Written by: PP on 22/03/2011 06:19:24

Perhaps one of the most iconic pop punk bands of the previous generation, Screeching Weasel are much cherished by the older generation for the wealth of classic albums and seminal tracks they released throughout the 90s. They released eleven albums worth of songs that influenced dozens upon dozens of bands you probably listen to today from the newer generation of bands in the genre. It has been eleven long years since the last Weasel release, so if should you not be familiar with the bands output other than the infamous "Cool Kids" song, you'll be forgiven. But not if you won't check out their twelfth studio album "First World Manifesto", a glorious reminder of what pop punk used to sound like before the likes of All Time Low, Hit The Lights, Fall Out Boy (etc) poisoned it with an overload on pop at all fronts, musical and image-wise. That's not to imply they aren't good bands in their own right, just that they changed the face of pop punk forever.

You see image, trends and fads are probably the last thing that come to mind when listening to a Screeching Weasel record. There's simply no space nor need for such artificial ways to inflate your bands fame when almost every song they write fits the definition of pop punk brilliance. Their music is best characterized by great, fun melodies that are as infectiously catchy as they are high tempo, all the while keeping feet firmly grounded. The music is wholly un-pretentious and un-polished, though not in the raw sense, merely without production gimmicks or vibes of grandeur songwriting. By that description, the songs should fall within rather ordinary melodic punk, but with Ben Weasel's snotty, no-frills vocal approach and irresistible choruses, they are elevated to a much higher level.

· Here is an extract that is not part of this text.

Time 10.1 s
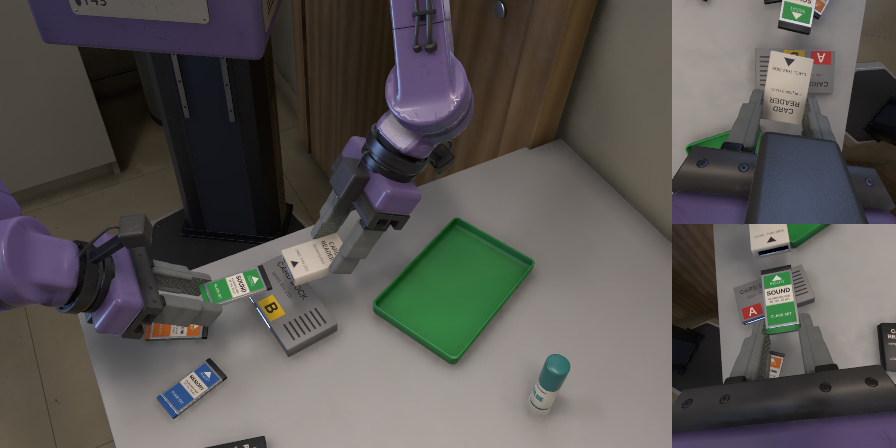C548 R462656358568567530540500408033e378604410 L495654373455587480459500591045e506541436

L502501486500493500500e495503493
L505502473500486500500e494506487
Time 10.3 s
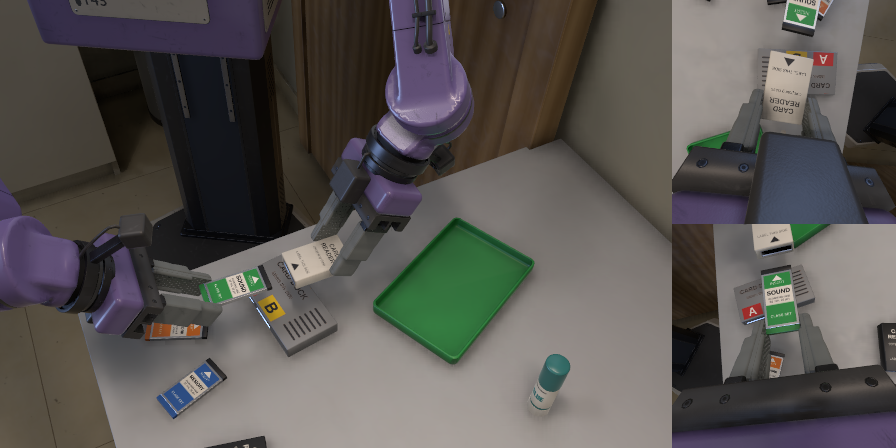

The term 'enjoyable' is one you associate throughout any Weasel album, including "First World Manifesto". Listening to a song like "Friday Night Nation" will take you straight back to classic mid 90s distorted guitars that have been left sounding clean and vivid, almost certainly reminding you of classic Mxpx material to whom Weasel was a huge influence. It's a throwback to the days when pop punk was an integral part of the punk movement, and the pop part was used just to describe how the songs were catchier than the melodic hardcore and melodic punk bands, not to associate the band with mainstream culture. "Baby Talk", another highlight on the record, is as good as 90s styled pop punk gets with a fantastically simple but memorable chorus, whereas "Fortune Cookie" will remind you of early Green Day material. A track like "Beginningless Vacation" is basically the starting point for bands like Banner Pilot and Teenage Bottlerocket, both groups that pride themselves for a no-frill, straightforward melodic punk approach with great melodies.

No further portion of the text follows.